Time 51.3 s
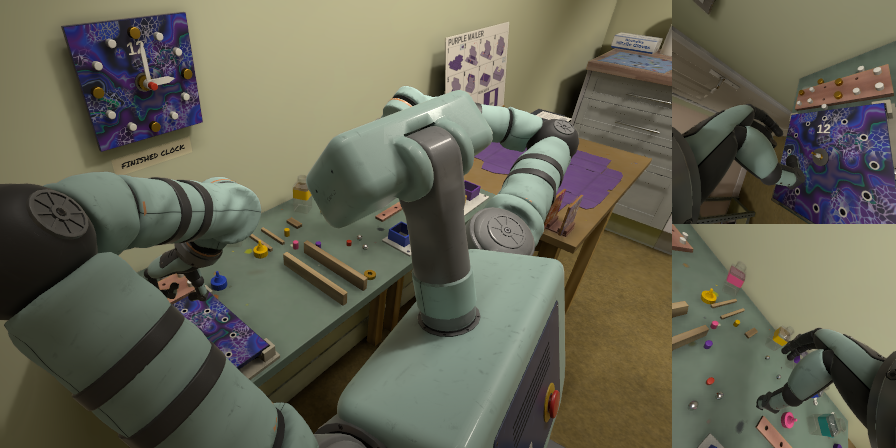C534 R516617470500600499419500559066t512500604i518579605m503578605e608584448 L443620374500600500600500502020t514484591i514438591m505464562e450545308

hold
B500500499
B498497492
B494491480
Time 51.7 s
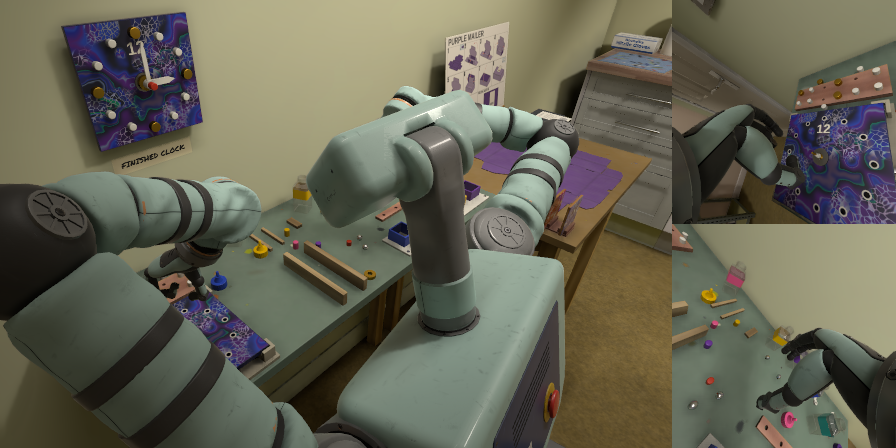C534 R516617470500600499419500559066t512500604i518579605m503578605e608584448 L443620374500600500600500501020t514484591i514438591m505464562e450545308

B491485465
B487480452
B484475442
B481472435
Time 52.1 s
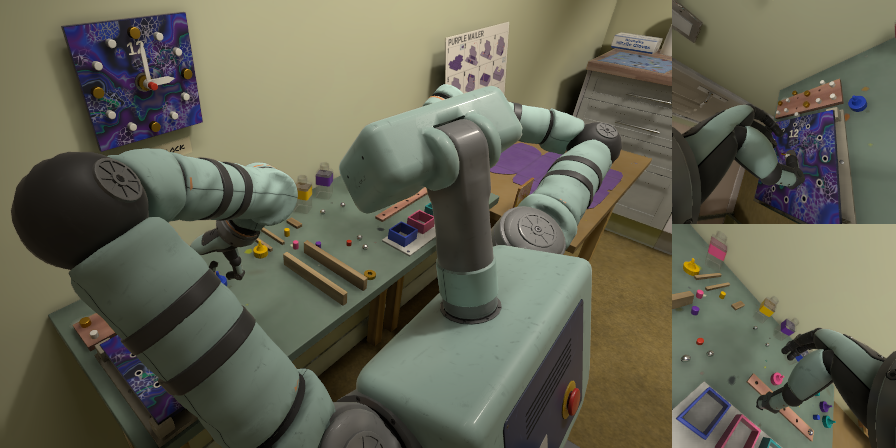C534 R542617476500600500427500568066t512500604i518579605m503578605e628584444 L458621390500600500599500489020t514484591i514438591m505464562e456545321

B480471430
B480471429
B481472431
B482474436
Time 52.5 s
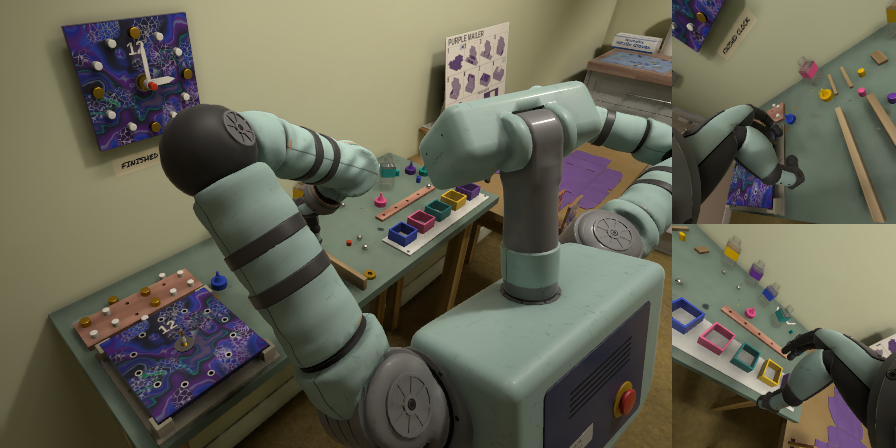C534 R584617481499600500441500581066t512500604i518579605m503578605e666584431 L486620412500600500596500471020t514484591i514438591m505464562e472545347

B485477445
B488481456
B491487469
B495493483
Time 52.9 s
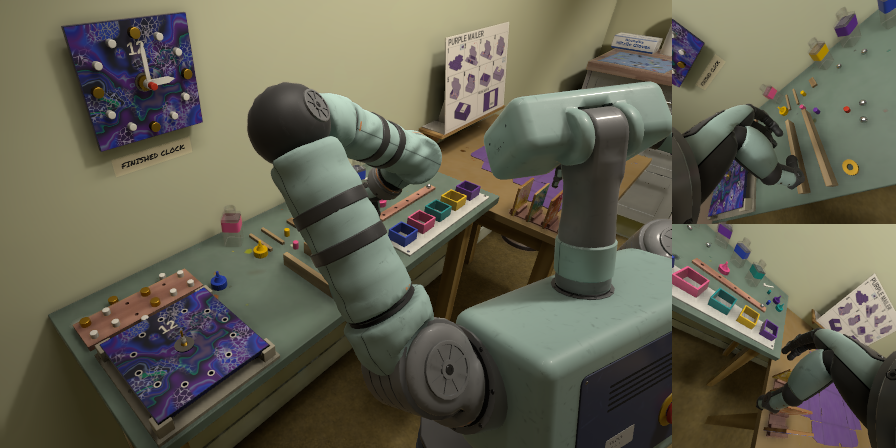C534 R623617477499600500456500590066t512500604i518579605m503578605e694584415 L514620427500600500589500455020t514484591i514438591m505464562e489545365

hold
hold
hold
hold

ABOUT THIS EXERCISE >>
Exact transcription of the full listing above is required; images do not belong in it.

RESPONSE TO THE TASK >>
Time 51.3 s
C534 R516617470500600499419500559066t512500604i518579605m503578605e608584448 L443620374500600500600500502020t514484591i514438591m505464562e450545308

hold
B500500499
B498497492
B494491480
Time 51.7 s
C534 R516617470500600499419500559066t512500604i518579605m503578605e608584448 L443620374500600500600500501020t514484591i514438591m505464562e450545308

B491485465
B487480452
B484475442
B481472435
Time 52.1 s
C534 R542617476500600500427500568066t512500604i518579605m503578605e628584444 L458621390500600500599500489020t514484591i514438591m505464562e456545321

B480471430
B480471429
B481472431
B482474436
Time 52.5 s
C534 R584617481499600500441500581066t512500604i518579605m503578605e666584431 L486620412500600500596500471020t514484591i514438591m505464562e472545347

B485477445
B488481456
B491487469
B495493483
Time 52.9 s
C534 R623617477499600500456500590066t512500604i518579605m503578605e694584415 L514620427500600500589500455020t514484591i514438591m505464562e489545365

hold
hold
hold
hold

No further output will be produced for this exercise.